Little baby, PLEASE burrow in good and deep. Please grow and thrive. Please make your way here safely in 9 months. I promise you will have a wonderful life with an awesome daddy, and out of this world amazing big sister, two fantastic dogs, possibly two gerbils, and loads of fish. I want you to be with me when we go to Disney Land later, and I want you to be with us, growing and thriving, when we go to London. Please stick. Please. You are one very wanted little baby, and you will be very loved, just like your big sister.

I hope to hold you in my arms in 9 months.

13 comments:

Carrie said...

And, I'm crying.

That is exactly how I felt with my second pregnancy. It was an unmedicated IUI and I had very little hope that it would work. When that line popped right up I was in SHOCK and couldn't stop shaking!

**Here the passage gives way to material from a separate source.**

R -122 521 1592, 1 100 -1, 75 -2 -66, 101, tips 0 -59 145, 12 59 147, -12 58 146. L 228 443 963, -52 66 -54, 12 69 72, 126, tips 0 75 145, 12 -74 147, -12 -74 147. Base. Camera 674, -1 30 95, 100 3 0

Oh goodness! Congratulations!

Fran said...

Oh wow!!!!! That's a fab positive test!!! Love it!!! Congrats my friend, long deserved a d truly happy for you!

Journey Girl said...

Best. News. Ever!!!! Soooo happy for you!! What brilliant news, congratulations!!

AL said...

so, so excited for you!!!! EEEEEE!!!!

congrats!

Heather said...

I just came by to read this for a second time because it's the best blog post ever. EVER!

Punch Blogger said...

I know I commented on Facebook but I have been thinking about you all day and I'm so excited for you. Praying for the new little bean!!

*Jess* said...

When I read the title of your post, I was totally hoping that this was it!!! I am SOOOO excitedly optimistic!! Sending you sticky vibes!

birthmothertalks said...

How exciting!!!!!

Sarah said...

Wow, I am so excited for you!!!! Congratulations!!!!!

Tippy said...

OMG!!!!!!!!!!!!!!!!!!

I've been here lurking, but so busy with parenting lately that I've been a bad blogger friend. I'm OVERJOYED for you!!! Made my night

S. Rowan Tackett said...

Wow, congrats!! So nice to read this. :)

S.I.F. said...

This is the happiest news I have heard in FAR too long! SO happy for you lady!

Alex said...

WHAT!!!! Oh my goodness, I'm so happy!!! Wow - just wow. I can't believe I missed this. So very happy for you!!!!!